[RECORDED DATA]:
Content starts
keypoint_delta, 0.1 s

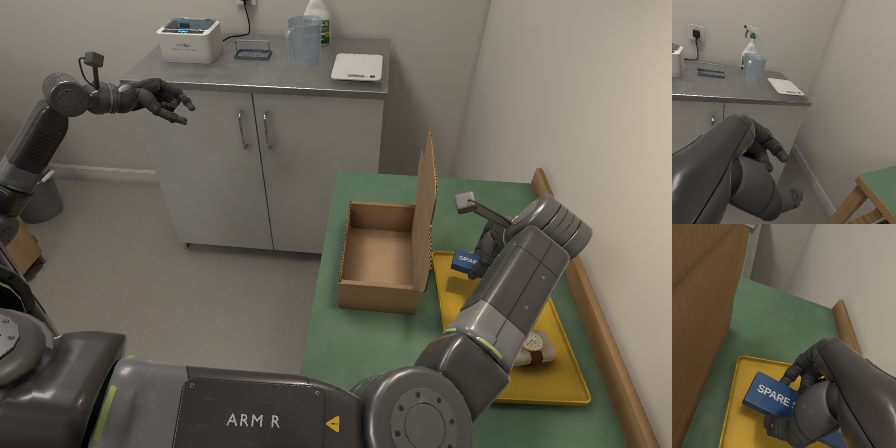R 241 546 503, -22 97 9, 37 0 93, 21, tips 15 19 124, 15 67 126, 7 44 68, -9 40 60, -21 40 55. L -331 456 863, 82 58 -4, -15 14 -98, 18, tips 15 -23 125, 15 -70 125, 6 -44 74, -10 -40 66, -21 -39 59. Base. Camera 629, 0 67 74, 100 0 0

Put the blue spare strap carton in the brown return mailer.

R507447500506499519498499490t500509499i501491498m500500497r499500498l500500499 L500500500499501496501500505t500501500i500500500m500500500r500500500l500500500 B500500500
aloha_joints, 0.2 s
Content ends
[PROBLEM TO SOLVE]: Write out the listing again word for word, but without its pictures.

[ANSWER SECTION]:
keypoint_delta, 0.1 s

R 241 546 503, -22 97 9, 37 0 93, 21, tips 15 19 124, 15 67 126, 7 44 68, -9 40 60, -21 40 55. L -331 456 863, 82 58 -4, -15 14 -98, 18, tips 15 -23 125, 15 -70 125, 6 -44 74, -10 -40 66, -21 -39 59. Base. Camera 629, 0 67 74, 100 0 0

Put the blue spare strap carton in the brown return mailer.

R507447500506499519498499490t500509499i501491498m500500497r499500498l500500499 L500500500499501496501500505t500501500i500500500m500500500r500500500l500500500 B500500500
aloha_joints, 0.2 s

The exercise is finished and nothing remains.